Note that i5/OS® should have no maximum heap size according to the System i Tuning Guide because the allocation model is different from other platforms. After it is set to unlimited, it may take a couple of days to stabilize at 3 GB.

Tuning Xk/Xp

If the free space after GC does not decline, but the time since the last AF in the "GC cycle length and distribution" is always small, there might be some large objects or heap fragmentations. You can try to tune the Xk/Xp parameters to remove most of the fragmentations.

Solution

The solution is to group immovable objects together into pools so that they do not fragment the Java heap. In Java SDK 1.4.2, the GC allocates a kCluster as the first object at the bottom of the heap. A kCluster is an area of storage that is used exclusively for class blocks. The GC then allocates a pCluster as the second object on the heap. A pCluster is an area of storage that is used to allocate any pinned objects. When the default kCluster size is not sufficient to allocate all class blocks, you can use the -Xk and -Xp options to specify kCluster and pCluster sizes.

GC trace provides a guide for optimum Xk and Xp values in version 1.4.2. You can launch this command by typing -verbosegc -Dibm.dg.trc.print=st_verify in the Generic JVM arguments field in the WebSphere Application Server administrative console. After you save the change and rerun the testcase, you can find this line in native_stdout.log:

<GC(VFY-SUM): pinned=4265(classes=3955/freeclasses=0) 
dosed=10388 movable=1233792 free=5658>

The pinned and classes sizes are about the right size needed for the -Xk parameter. Adding 10% to the reported value (3955) is recommended.

The difference between pinned (=4265) and classes (=3955) provides a guide for the initial size of pCluster. You can specify the pCluster and pCluster overflow sizes using the -Xp command-line option:

-Xpiiii[K][,oooo[K]]

iiii specifies the size of the initial pCluster in KB, and oooo optionally specifies the size of overflow (subsequent) pClusters in KB. Default values are 16 KB for iiii and 2 KB for oooo.
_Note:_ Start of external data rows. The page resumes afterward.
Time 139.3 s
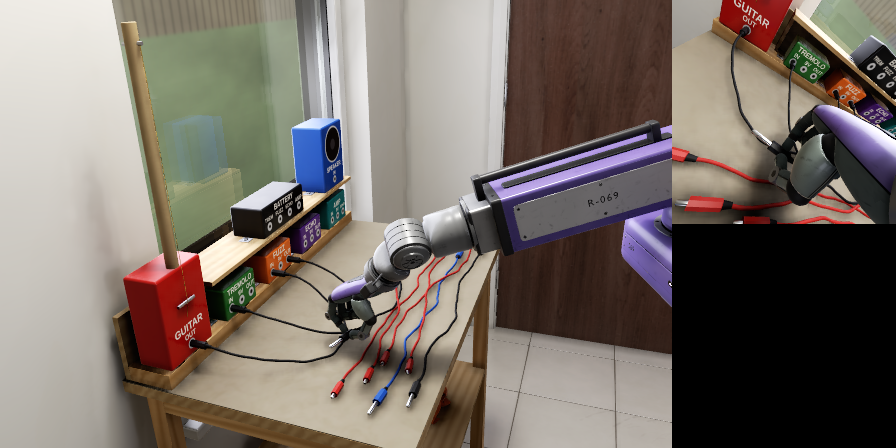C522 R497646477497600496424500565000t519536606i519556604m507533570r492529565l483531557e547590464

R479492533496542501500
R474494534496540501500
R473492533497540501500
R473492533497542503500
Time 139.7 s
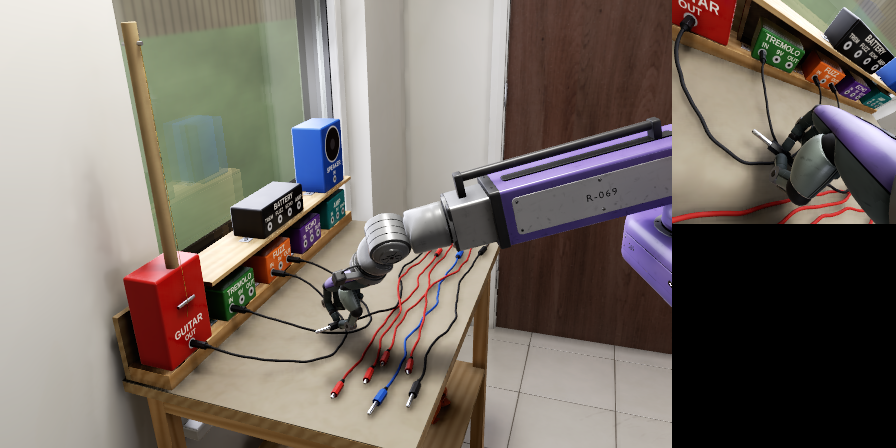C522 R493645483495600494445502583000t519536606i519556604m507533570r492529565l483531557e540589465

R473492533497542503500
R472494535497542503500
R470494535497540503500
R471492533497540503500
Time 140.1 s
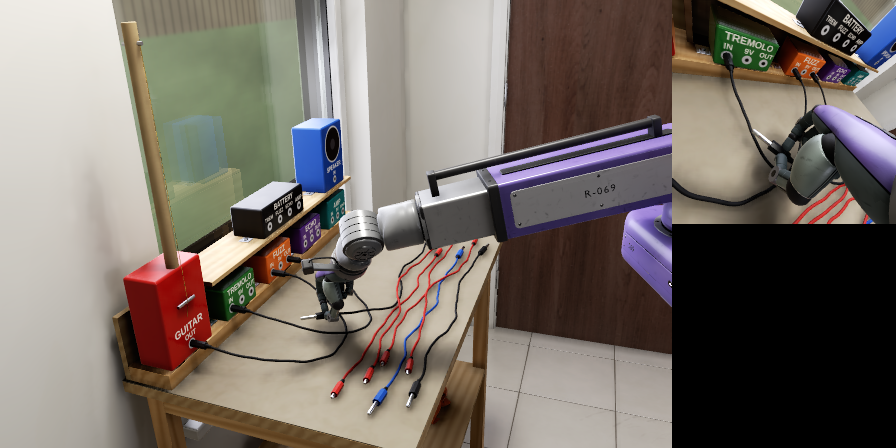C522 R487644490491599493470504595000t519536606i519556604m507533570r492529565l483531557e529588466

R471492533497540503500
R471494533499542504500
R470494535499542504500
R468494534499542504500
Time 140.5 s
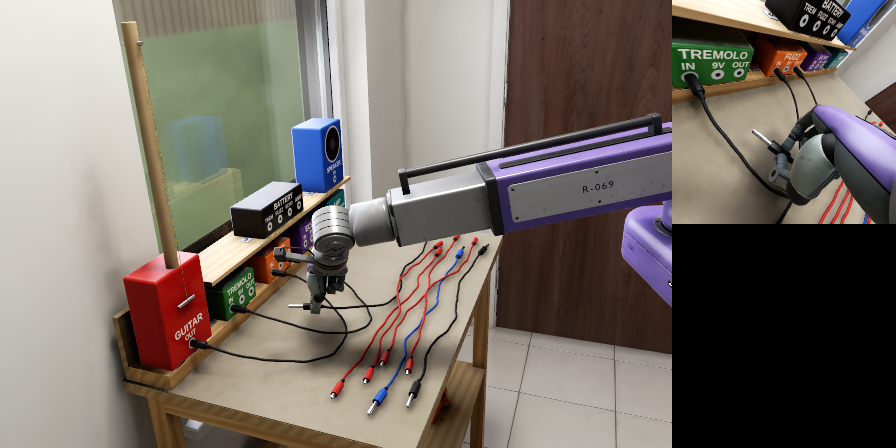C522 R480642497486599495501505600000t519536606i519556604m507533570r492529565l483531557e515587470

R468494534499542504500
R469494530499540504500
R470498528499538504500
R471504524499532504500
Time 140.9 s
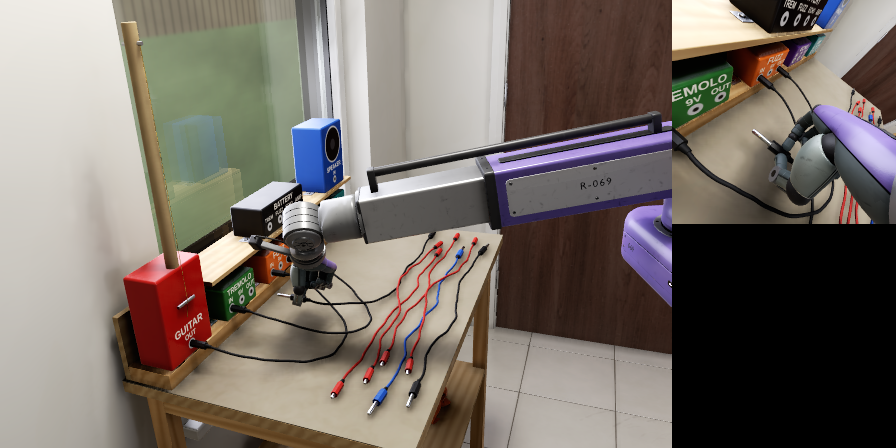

Figure 6 is an example of setting Xk and Xp, which specifies -Xk22000 -Xp64k,16k in Generic JVM arguments. If the problem persists, experiment with higher initial pCluster settings and overflow pCluster sizes. After this tuning, if there are fragmentations left, you can suspect large object problems.

Figure 6. Tune Xp/Xk in WebSphere Application Server administrative console
Figure 6. Tune Xp/Xk in WebSphere Application Server administrative console

Identifying by swprofiler

There are two situations which you can suspect that unusual large objects exist. One is if, after tuning Xk and Xp parameters, there are still fragmentation problems. In this situation, the free space before AF has a large value, and stays at a high level as shown in Figure 7. The free space is even larger than 500 MB when AF occurs. In this case, suspect some unusual large objects.

Figure 7. Large free space when AF occurs
Figure 7. Large free space when AF occurs

In another situation, the free space after GC is declining. The AF request space is not only large, but also growing as shown in Figure 8. In this case, you can also suspect large object problems.

Figure 8. Free space after GC declining with AF request space growing
Figure 8. Free space after GC declining with AF request space growing

Solution

To identify the large object problem, you to use the swprofiler tool. This tool helps you print the stack information of an object by setting the allocation limit and depth. To use this tool:

  1. Download the profiler.zip file, and unzip it. Note that with the later version of the JDK, a built-in function has been created to replace the use of the swprofile. For details, see Technote: How to identify the Java stack of a thread making an allocation request larger than a certain size.
  2. Get the proper lib file from the unzipped folder, and copy it to the bin path under the WebSphere Application Server installation folder. For example, copy this file to WAS_Home\java\jre\bin.
  3. For an AIX, Linux, Linux on zSeries, or Windows® platform, type -Xrunswprof in the Generic JVM arguments field in the WebSphere Application Server administrative console. If your platform is Solaris, this command is -Xrunallocprof.
  4. Restart WebSphere Application Server.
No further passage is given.